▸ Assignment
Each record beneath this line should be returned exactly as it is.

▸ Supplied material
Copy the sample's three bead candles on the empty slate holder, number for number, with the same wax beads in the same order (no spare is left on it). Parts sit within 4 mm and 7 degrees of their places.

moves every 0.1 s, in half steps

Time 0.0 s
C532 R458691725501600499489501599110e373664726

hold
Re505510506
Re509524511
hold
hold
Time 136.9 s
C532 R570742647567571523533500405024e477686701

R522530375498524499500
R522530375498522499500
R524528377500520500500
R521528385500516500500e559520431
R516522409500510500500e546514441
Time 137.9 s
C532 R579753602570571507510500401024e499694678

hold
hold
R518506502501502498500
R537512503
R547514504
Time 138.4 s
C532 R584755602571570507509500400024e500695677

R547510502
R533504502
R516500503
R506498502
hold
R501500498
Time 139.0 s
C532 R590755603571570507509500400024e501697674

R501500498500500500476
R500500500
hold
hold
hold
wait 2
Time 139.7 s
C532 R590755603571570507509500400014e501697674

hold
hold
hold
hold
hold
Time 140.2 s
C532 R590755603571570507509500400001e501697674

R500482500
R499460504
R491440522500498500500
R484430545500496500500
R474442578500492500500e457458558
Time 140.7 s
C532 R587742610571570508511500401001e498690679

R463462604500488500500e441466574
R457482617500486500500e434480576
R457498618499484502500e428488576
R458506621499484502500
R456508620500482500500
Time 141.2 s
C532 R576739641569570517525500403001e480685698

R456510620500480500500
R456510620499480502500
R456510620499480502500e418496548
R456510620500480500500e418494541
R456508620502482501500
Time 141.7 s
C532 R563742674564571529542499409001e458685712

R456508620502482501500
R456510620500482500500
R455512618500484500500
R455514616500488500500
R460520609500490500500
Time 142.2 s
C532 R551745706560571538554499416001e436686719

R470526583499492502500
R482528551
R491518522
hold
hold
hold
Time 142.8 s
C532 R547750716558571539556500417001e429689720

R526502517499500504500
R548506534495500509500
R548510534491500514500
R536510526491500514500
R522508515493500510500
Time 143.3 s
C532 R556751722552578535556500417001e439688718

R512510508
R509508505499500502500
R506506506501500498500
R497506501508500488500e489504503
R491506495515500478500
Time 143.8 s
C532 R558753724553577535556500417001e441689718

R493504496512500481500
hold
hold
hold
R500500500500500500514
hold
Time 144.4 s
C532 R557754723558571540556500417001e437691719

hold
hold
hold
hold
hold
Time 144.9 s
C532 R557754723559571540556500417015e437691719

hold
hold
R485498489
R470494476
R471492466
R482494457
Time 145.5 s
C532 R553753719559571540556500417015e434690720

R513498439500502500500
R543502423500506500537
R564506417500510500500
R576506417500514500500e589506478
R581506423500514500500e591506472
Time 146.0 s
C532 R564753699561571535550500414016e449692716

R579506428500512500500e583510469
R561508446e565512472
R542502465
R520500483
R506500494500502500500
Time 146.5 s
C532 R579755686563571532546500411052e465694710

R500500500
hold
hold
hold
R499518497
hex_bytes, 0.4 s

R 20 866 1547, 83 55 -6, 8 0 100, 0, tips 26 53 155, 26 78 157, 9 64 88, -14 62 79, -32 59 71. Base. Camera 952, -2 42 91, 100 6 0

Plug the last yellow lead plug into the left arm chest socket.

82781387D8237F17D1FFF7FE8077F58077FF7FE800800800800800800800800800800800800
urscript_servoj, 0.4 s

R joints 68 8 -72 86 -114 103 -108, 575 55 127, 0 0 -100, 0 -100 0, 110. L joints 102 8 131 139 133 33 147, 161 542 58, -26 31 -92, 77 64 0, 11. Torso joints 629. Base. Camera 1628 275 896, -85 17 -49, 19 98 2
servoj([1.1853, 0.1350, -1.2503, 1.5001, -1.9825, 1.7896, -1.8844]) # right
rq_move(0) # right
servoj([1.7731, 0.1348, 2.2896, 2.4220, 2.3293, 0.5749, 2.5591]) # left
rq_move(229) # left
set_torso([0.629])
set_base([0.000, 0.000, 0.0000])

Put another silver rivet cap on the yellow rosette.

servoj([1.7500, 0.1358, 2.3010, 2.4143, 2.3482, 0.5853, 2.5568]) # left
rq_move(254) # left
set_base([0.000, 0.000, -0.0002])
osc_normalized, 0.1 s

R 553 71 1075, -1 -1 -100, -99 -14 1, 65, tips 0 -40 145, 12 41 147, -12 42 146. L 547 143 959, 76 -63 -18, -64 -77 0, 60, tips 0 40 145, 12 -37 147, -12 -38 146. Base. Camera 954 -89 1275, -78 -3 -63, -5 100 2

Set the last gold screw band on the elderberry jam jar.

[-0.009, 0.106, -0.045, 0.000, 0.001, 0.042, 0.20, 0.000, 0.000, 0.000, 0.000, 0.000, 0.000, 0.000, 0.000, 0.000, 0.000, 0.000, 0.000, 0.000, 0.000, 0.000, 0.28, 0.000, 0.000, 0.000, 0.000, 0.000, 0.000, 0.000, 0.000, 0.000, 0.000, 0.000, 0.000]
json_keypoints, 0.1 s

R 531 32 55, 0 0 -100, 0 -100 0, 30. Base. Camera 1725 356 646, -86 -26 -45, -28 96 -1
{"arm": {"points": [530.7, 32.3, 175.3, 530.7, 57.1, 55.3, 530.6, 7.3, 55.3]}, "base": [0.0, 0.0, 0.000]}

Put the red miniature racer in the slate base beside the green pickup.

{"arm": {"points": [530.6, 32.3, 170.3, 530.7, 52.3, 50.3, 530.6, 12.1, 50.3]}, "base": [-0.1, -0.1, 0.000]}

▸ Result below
Copy the sample's three bead candles on the empty slate holder, number for number, with the same wax beads in the same order (no spare is left on it). Parts sit within 4 mm and 7 degrees of their places.

moves every 0.1 s, in half steps

Time 0.0 s
C532 R458691725501600499489501599110e373664726

hold
Re505510506
Re509524511
hold
hold
Time 136.9 s
C532 R570742647567571523533500405024e477686701

R522530375498524499500
R522530375498522499500
R524528377500520500500
R521528385500516500500e559520431
R516522409500510500500e546514441
Time 137.9 s
C532 R579753602570571507510500401024e499694678

hold
hold
R518506502501502498500
R537512503
R547514504
Time 138.4 s
C532 R584755602571570507509500400024e500695677

R547510502
R533504502
R516500503
R506498502
hold
R501500498
Time 139.0 s
C532 R590755603571570507509500400024e501697674

R501500498500500500476
R500500500
hold
hold
hold
wait 2
Time 139.7 s
C532 R590755603571570507509500400014e501697674

hold
hold
hold
hold
hold
Time 140.2 s
C532 R590755603571570507509500400001e501697674

R500482500
R499460504
R491440522500498500500
R484430545500496500500
R474442578500492500500e457458558
Time 140.7 s
C532 R587742610571570508511500401001e498690679

R463462604500488500500e441466574
R457482617500486500500e434480576
R457498618499484502500e428488576
R458506621499484502500
R456508620500482500500
Time 141.2 s
C532 R576739641569570517525500403001e480685698

R456510620500480500500
R456510620499480502500
R456510620499480502500e418496548
R456510620500480500500e418494541
R456508620502482501500
Time 141.7 s
C532 R563742674564571529542499409001e458685712

R456508620502482501500
R456510620500482500500
R455512618500484500500
R455514616500488500500
R460520609500490500500
Time 142.2 s
C532 R551745706560571538554499416001e436686719

R470526583499492502500
R482528551
R491518522
hold
hold
hold
Time 142.8 s
C532 R547750716558571539556500417001e429689720

R526502517499500504500
R548506534495500509500
R548510534491500514500
R536510526491500514500
R522508515493500510500
Time 143.3 s
C532 R556751722552578535556500417001e439688718

R512510508
R509508505499500502500
R506506506501500498500
R497506501508500488500e489504503
R491506495515500478500
Time 143.8 s
C532 R558753724553577535556500417001e441689718

R493504496512500481500
hold
hold
hold
R500500500500500500514
hold
Time 144.4 s
C532 R557754723558571540556500417001e437691719

hold
hold
hold
hold
hold
Time 144.9 s
C532 R557754723559571540556500417015e437691719

hold
hold
R485498489
R470494476
R471492466
R482494457
Time 145.5 s
C532 R553753719559571540556500417015e434690720

R513498439500502500500
R543502423500506500537
R564506417500510500500
R576506417500514500500e589506478
R581506423500514500500e591506472
Time 146.0 s
C532 R564753699561571535550500414016e449692716

R579506428500512500500e583510469
R561508446e565512472
R542502465
R520500483
R506500494500502500500
Time 146.5 s
C532 R579755686563571532546500411052e465694710

R500500500
hold
hold
hold
R499518497
hex_bytes, 0.4 s

R 20 866 1547, 83 55 -6, 8 0 100, 0, tips 26 53 155, 26 78 157, 9 64 88, -14 62 79, -32 59 71. Base. Camera 952, -2 42 91, 100 6 0

Plug the last yellow lead plug into the left arm chest socket.

82781387D8237F17D1FFF7FE8077F58077FF7FE800800800800800800800800800800800800
urscript_servoj, 0.4 s

R joints 68 8 -72 86 -114 103 -108, 575 55 127, 0 0 -100, 0 -100 0, 110. L joints 102 8 131 139 133 33 147, 161 542 58, -26 31 -92, 77 64 0, 11. Torso joints 629. Base. Camera 1628 275 896, -85 17 -49, 19 98 2
servoj([1.1853, 0.1350, -1.2503, 1.5001, -1.9825, 1.7896, -1.8844]) # right
rq_move(0) # right
servoj([1.7731, 0.1348, 2.2896, 2.4220, 2.3293, 0.5749, 2.5591]) # left
rq_move(229) # left
set_torso([0.629])
set_base([0.000, 0.000, 0.0000])

Put another silver rivet cap on the yellow rosette.

servoj([1.7500, 0.1358, 2.3010, 2.4143, 2.3482, 0.5853, 2.5568]) # left
rq_move(254) # left
set_base([0.000, 0.000, -0.0002])
osc_normalized, 0.1 s

R 553 71 1075, -1 -1 -100, -99 -14 1, 65, tips 0 -40 145, 12 41 147, -12 42 146. L 547 143 959, 76 -63 -18, -64 -77 0, 60, tips 0 40 145, 12 -37 147, -12 -38 146. Base. Camera 954 -89 1275, -78 -3 -63, -5 100 2

Set the last gold screw band on the elderberry jam jar.

[-0.009, 0.106, -0.045, 0.000, 0.001, 0.042, 0.20, 0.000, 0.000, 0.000, 0.000, 0.000, 0.000, 0.000, 0.000, 0.000, 0.000, 0.000, 0.000, 0.000, 0.000, 0.000, 0.28, 0.000, 0.000, 0.000, 0.000, 0.000, 0.000, 0.000, 0.000, 0.000, 0.000, 0.000, 0.000]
json_keypoints, 0.1 s

R 531 32 55, 0 0 -100, 0 -100 0, 30. Base. Camera 1725 356 646, -86 -26 -45, -28 96 -1
{"arm": {"points": [530.7, 32.3, 175.3, 530.7, 57.1, 55.3, 530.6, 7.3, 55.3]}, "base": [0.0, 0.0, 0.000]}

Put the red miniature racer in the slate base beside the green pickup.

{"arm": {"points": [530.6, 32.3, 170.3, 530.7, 52.3, 50.3, 530.6, 12.1, 50.3]}, "base": [-0.1, -0.1, 0.000]}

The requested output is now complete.